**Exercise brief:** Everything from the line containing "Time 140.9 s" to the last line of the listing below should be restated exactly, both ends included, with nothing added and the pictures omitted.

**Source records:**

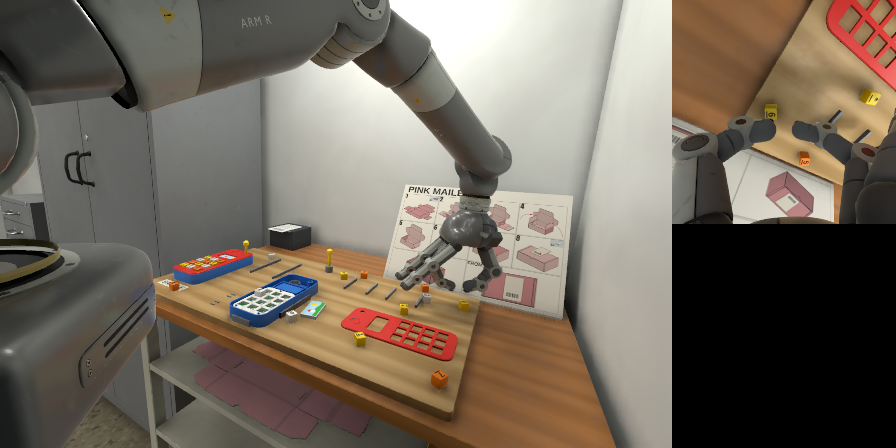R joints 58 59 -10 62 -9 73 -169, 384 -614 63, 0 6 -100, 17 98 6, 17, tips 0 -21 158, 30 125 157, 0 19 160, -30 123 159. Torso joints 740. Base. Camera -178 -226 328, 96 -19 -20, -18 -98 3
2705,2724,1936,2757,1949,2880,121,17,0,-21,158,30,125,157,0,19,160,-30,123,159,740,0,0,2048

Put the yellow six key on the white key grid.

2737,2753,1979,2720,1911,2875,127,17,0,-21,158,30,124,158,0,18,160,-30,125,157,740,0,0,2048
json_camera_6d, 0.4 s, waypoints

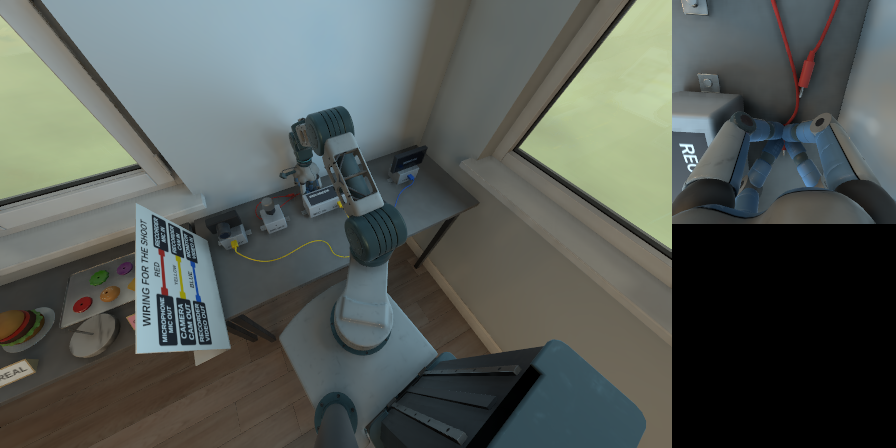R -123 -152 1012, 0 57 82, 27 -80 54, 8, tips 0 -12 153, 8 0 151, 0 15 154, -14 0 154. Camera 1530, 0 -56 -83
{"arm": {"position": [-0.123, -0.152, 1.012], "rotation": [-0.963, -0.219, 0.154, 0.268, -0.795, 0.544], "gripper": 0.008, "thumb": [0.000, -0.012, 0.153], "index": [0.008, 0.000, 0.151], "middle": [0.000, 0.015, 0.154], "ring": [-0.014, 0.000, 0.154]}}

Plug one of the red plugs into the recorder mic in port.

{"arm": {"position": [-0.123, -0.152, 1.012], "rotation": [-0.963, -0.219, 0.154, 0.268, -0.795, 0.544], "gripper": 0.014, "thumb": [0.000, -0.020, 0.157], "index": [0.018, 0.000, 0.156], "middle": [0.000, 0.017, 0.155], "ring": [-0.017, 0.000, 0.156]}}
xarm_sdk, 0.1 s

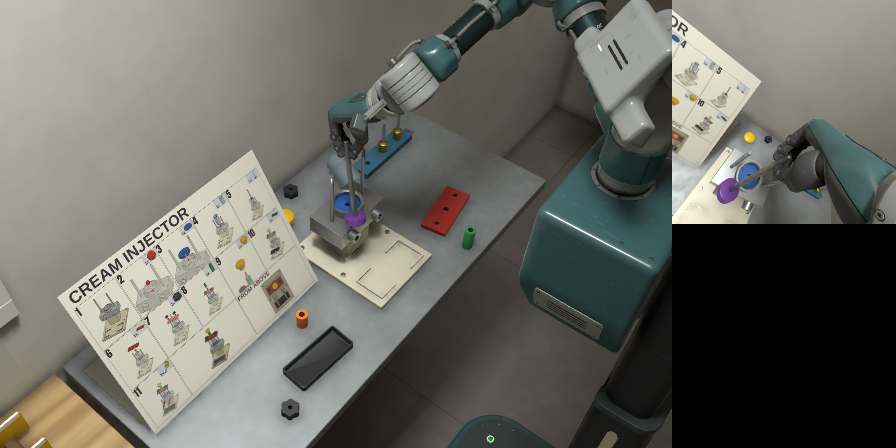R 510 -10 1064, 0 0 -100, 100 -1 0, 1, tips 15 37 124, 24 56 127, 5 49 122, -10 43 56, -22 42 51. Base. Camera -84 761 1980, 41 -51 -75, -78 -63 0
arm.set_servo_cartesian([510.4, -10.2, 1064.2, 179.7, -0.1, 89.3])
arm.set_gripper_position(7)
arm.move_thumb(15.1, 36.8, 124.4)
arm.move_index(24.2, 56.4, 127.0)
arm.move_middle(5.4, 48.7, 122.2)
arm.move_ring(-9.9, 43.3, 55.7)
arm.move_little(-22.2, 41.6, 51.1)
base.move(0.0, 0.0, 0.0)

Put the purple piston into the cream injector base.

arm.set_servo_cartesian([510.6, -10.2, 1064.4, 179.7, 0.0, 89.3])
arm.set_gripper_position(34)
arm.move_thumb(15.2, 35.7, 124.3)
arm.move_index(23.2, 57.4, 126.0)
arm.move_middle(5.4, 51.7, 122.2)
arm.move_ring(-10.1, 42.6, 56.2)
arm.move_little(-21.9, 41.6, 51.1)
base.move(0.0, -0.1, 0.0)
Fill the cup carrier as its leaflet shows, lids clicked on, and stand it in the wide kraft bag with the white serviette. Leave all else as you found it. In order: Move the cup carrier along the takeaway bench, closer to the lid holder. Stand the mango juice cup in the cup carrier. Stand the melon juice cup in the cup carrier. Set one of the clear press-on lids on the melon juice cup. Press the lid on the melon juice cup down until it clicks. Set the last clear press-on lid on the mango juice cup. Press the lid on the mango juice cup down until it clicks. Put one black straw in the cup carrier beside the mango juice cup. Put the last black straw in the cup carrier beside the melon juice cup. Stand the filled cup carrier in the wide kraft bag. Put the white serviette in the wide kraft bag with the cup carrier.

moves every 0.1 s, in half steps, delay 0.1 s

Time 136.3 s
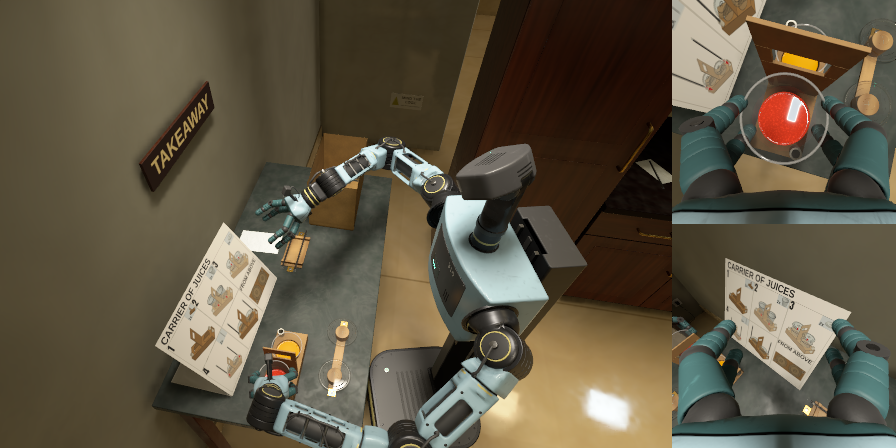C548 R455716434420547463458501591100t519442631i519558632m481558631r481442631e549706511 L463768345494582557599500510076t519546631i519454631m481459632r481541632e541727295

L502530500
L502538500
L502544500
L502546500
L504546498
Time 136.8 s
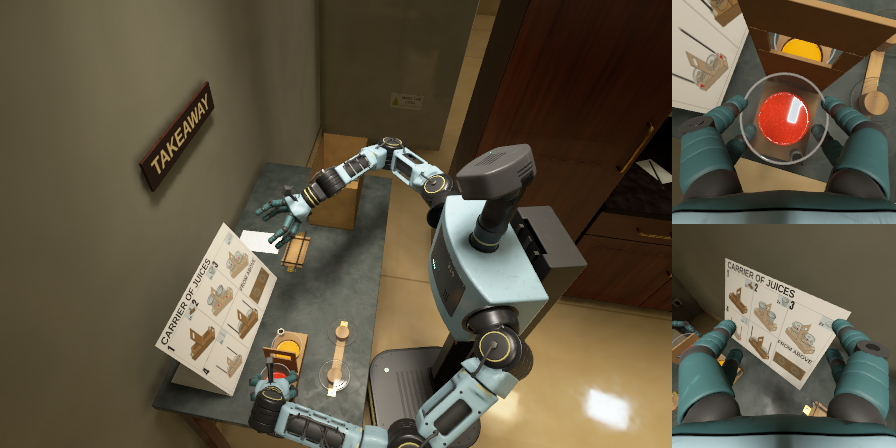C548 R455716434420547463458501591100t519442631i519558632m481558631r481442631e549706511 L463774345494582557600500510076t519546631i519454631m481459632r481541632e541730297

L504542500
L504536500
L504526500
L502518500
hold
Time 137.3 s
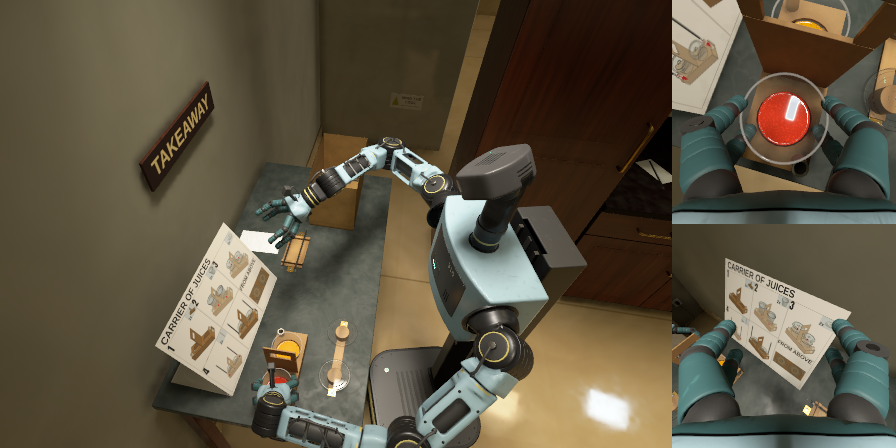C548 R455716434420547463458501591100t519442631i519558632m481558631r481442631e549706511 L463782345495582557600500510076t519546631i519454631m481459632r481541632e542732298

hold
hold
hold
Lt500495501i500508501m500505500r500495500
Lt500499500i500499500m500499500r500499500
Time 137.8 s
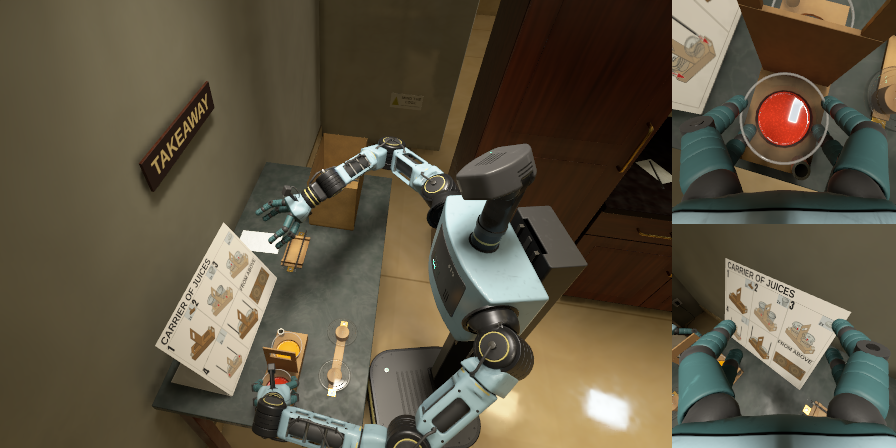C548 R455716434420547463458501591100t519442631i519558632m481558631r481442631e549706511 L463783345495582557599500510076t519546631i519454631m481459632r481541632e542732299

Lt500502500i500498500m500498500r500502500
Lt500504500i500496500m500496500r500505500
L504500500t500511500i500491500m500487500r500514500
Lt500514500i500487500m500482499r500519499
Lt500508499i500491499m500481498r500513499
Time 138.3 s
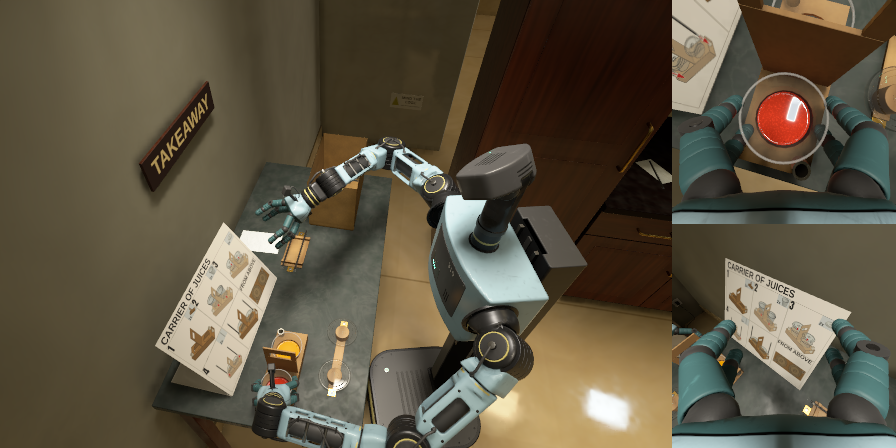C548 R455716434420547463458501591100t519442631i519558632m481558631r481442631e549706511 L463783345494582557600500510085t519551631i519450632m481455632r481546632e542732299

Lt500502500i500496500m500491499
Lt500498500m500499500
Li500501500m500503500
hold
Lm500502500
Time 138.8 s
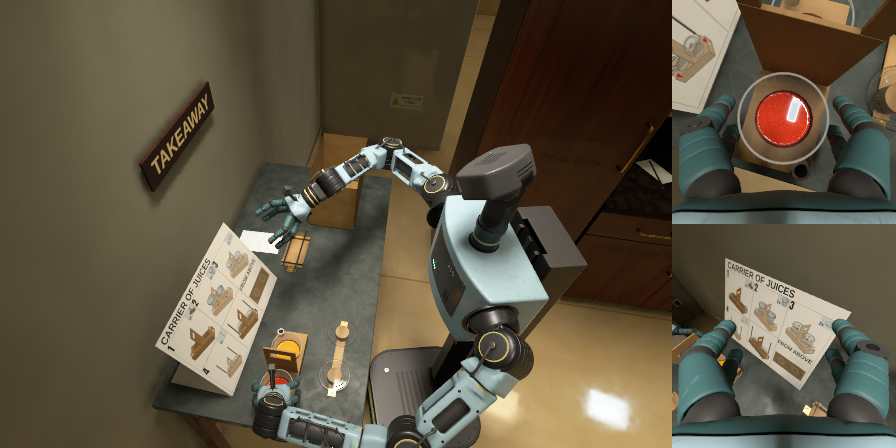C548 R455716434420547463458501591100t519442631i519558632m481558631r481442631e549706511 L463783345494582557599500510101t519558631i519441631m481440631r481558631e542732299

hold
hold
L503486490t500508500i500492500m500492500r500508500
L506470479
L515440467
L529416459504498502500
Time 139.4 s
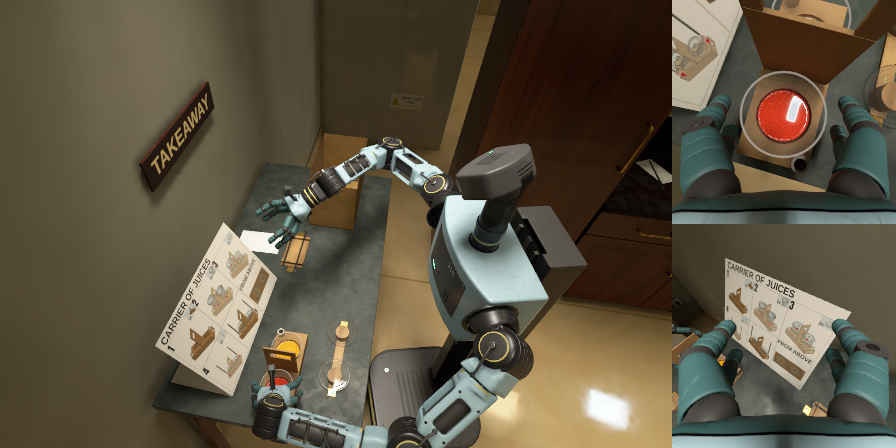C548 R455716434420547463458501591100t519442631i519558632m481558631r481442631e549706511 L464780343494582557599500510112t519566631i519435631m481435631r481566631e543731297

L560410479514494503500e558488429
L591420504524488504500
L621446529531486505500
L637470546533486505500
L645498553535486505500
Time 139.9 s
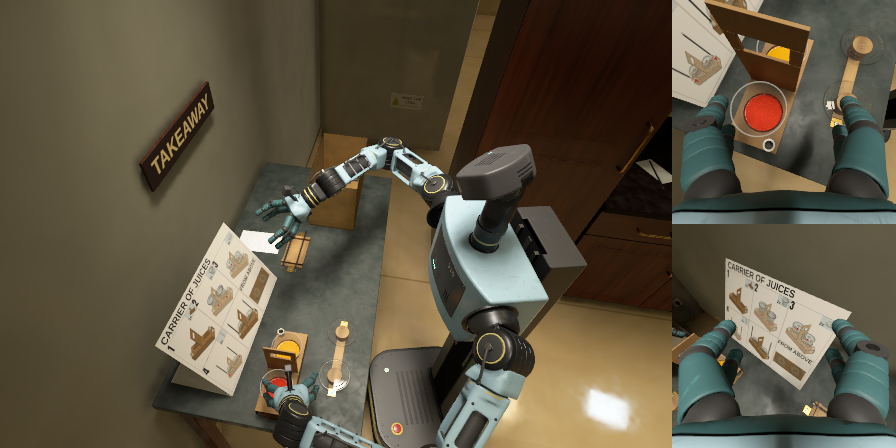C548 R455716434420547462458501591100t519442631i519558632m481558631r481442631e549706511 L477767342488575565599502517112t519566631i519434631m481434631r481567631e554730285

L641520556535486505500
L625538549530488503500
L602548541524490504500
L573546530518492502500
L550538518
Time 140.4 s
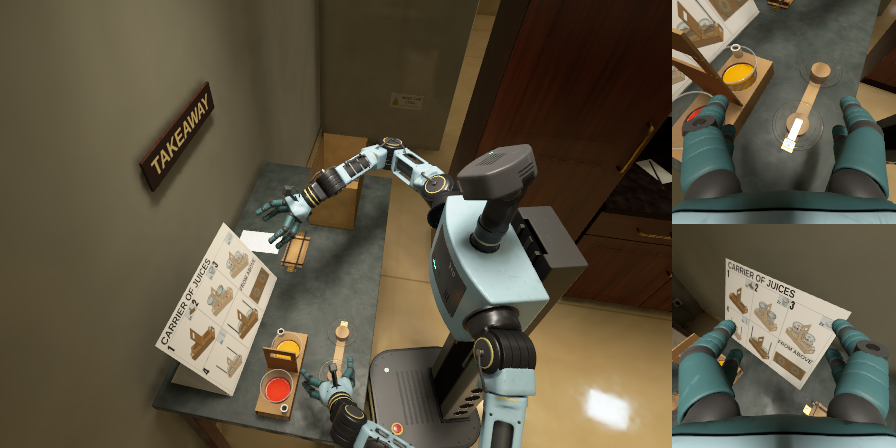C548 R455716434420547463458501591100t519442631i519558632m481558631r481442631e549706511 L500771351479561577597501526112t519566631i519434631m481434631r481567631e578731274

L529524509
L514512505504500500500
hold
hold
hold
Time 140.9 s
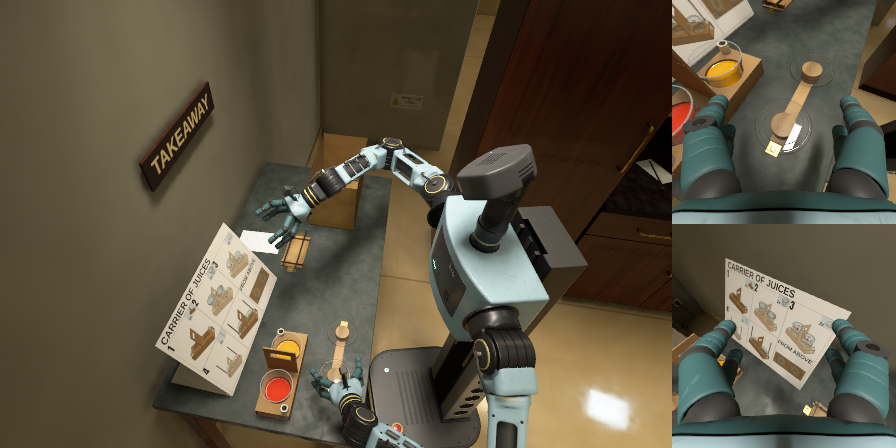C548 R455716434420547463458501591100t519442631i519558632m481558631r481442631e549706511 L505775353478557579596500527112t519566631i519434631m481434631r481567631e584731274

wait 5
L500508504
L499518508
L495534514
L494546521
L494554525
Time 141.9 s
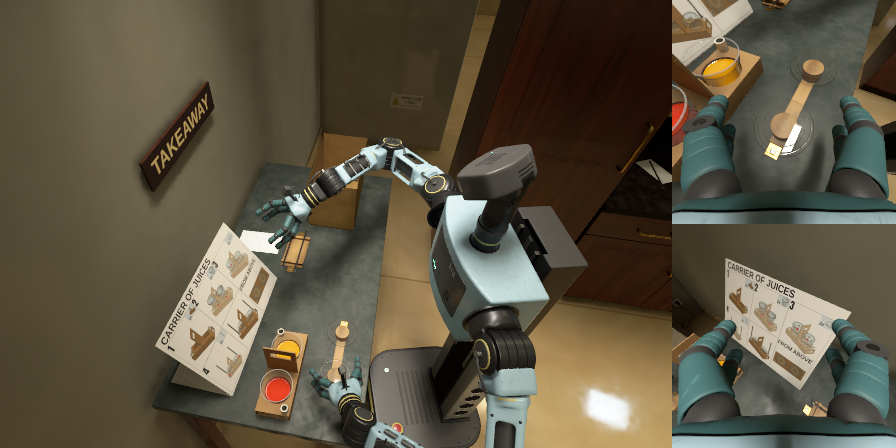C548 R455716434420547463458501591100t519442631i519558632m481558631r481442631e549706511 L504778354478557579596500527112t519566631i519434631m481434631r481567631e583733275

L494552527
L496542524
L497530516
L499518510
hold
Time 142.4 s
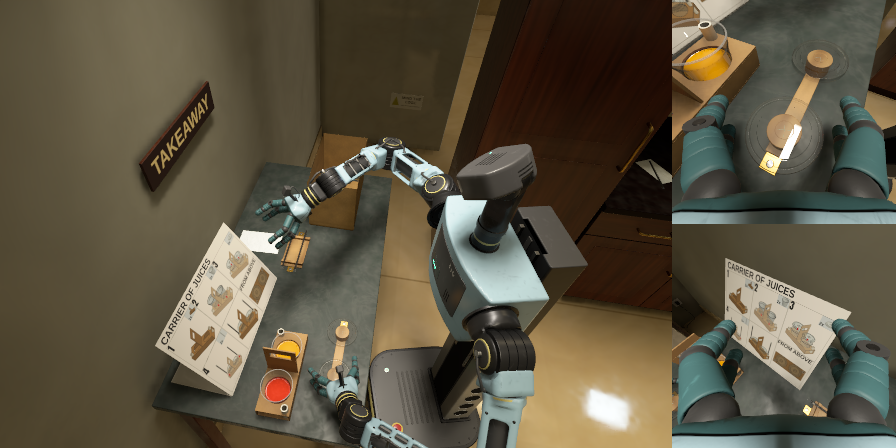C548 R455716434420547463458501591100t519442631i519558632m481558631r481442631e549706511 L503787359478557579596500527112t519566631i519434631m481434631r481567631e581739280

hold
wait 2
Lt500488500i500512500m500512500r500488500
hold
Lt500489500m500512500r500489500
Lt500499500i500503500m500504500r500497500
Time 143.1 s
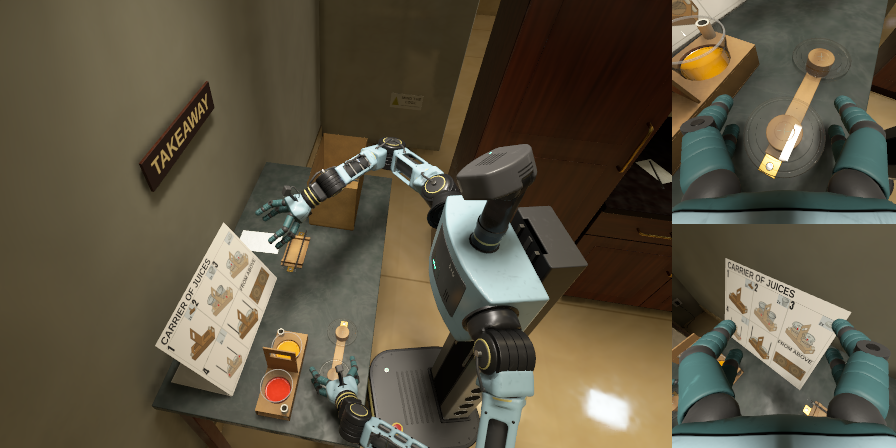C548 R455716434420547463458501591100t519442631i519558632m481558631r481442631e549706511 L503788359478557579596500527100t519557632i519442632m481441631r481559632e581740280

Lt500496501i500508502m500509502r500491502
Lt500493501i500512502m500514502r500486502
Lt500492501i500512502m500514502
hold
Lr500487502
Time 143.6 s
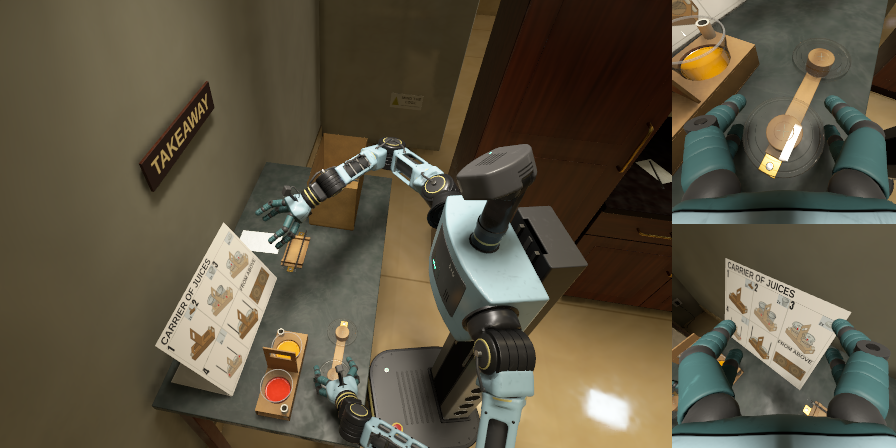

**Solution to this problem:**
Time 140.9 s
C548 R455716434420547463458501591100t519442631i519558632m481558631r481442631e549706511 L505775353478557579596500527112t519566631i519434631m481434631r481567631e584731274

wait 5
L500508504
L499518508
L495534514
L494546521
L494554525
Time 141.9 s
C548 R455716434420547463458501591100t519442631i519558632m481558631r481442631e549706511 L504778354478557579596500527112t519566631i519434631m481434631r481567631e583733275

L494552527
L496542524
L497530516
L499518510
hold
Time 142.4 s
C548 R455716434420547463458501591100t519442631i519558632m481558631r481442631e549706511 L503787359478557579596500527112t519566631i519434631m481434631r481567631e581739280

hold
wait 2
Lt500488500i500512500m500512500r500488500
hold
Lt500489500m500512500r500489500
Lt500499500i500503500m500504500r500497500
Time 143.1 s
C548 R455716434420547463458501591100t519442631i519558632m481558631r481442631e549706511 L503788359478557579596500527100t519557632i519442632m481441631r481559632e581740280

Lt500496501i500508502m500509502r500491502
Lt500493501i500512502m500514502r500486502
Lt500492501i500512502m500514502
hold
Lr500487502
Time 143.6 s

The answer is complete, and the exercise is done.